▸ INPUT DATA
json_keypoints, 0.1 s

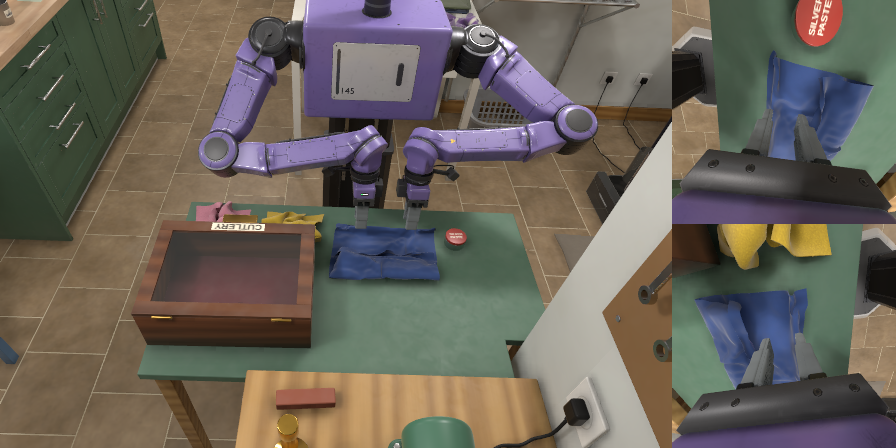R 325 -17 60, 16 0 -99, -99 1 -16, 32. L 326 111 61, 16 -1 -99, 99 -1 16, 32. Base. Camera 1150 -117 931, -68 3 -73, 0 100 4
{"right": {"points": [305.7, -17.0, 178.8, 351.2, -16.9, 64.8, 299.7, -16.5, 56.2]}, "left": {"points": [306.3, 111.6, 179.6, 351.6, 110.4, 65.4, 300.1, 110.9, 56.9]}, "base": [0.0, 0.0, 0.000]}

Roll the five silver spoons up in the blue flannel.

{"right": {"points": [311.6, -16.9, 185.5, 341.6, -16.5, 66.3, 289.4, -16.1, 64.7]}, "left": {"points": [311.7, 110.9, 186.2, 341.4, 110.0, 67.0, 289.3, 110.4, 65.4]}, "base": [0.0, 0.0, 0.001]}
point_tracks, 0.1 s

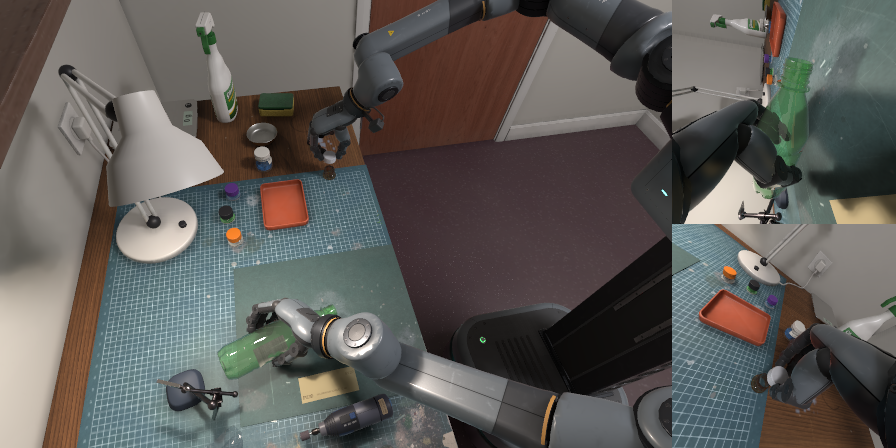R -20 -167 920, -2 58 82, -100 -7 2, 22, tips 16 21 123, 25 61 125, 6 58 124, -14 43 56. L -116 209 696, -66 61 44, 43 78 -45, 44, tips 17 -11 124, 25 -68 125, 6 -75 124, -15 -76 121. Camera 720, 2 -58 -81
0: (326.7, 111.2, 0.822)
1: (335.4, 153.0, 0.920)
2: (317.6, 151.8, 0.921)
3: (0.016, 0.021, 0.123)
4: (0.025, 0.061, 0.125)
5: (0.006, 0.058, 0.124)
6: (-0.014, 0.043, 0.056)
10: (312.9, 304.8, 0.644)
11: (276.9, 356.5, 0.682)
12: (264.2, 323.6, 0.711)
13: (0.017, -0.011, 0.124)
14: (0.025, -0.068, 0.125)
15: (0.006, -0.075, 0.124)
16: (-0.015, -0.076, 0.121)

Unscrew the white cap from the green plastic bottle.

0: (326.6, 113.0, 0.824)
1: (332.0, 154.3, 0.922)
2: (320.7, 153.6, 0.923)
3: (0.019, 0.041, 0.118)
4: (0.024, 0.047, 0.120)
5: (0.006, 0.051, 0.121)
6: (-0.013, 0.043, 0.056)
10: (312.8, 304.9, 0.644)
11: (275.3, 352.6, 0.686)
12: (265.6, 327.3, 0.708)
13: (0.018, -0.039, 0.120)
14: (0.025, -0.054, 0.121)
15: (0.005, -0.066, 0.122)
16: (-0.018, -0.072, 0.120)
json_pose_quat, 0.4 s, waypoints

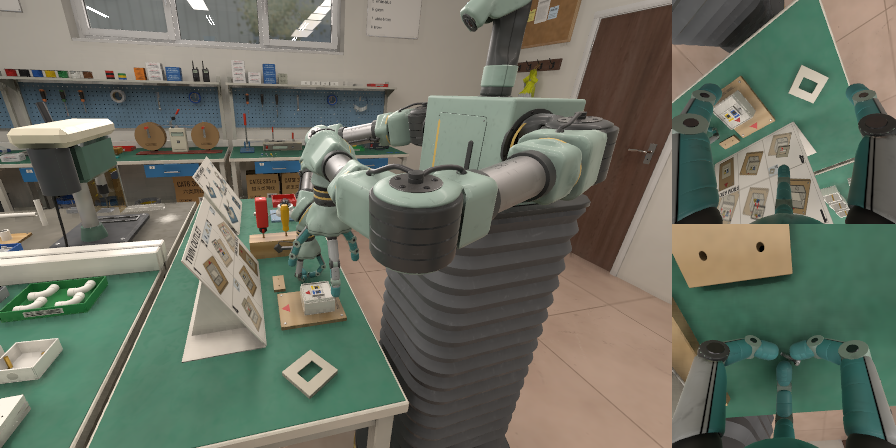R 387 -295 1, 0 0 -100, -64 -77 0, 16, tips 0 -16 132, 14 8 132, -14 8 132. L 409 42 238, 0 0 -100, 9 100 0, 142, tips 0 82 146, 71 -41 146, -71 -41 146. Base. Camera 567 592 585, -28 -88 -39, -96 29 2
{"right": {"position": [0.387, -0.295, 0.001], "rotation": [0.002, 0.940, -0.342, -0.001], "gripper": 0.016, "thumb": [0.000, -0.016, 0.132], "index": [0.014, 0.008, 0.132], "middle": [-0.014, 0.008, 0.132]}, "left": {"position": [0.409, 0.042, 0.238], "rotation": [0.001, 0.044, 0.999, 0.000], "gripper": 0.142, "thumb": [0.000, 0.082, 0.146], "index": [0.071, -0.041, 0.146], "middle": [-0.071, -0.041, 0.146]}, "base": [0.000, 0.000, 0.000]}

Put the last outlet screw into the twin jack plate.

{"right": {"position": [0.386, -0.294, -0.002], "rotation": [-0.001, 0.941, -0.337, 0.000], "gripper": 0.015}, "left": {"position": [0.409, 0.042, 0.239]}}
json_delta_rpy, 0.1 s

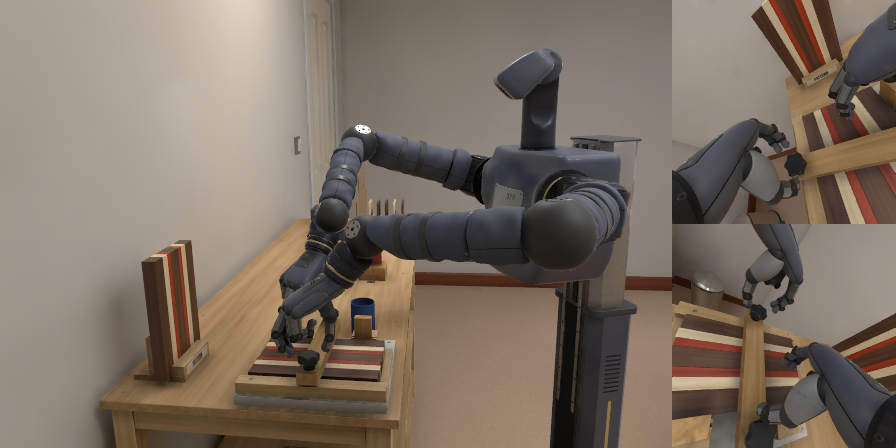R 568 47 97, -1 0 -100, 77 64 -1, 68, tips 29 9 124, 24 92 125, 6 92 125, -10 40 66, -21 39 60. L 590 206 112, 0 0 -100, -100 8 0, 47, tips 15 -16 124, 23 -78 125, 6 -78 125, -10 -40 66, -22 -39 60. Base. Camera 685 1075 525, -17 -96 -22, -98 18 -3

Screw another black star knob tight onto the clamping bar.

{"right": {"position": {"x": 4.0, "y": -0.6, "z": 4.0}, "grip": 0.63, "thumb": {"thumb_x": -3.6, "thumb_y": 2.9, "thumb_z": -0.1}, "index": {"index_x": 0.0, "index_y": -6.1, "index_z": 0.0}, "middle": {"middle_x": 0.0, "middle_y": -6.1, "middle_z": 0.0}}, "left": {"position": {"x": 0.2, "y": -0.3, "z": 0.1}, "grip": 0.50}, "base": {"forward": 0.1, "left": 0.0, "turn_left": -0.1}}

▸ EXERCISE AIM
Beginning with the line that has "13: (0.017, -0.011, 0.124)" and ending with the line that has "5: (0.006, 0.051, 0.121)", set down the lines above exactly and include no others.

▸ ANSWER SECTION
13: (0.017, -0.011, 0.124)
14: (0.025, -0.068, 0.125)
15: (0.006, -0.075, 0.124)
16: (-0.015, -0.076, 0.121)

Unscrew the white cap from the green plastic bottle.

0: (326.6, 113.0, 0.824)
1: (332.0, 154.3, 0.922)
2: (320.7, 153.6, 0.923)
3: (0.019, 0.041, 0.118)
4: (0.024, 0.047, 0.120)
5: (0.006, 0.051, 0.121)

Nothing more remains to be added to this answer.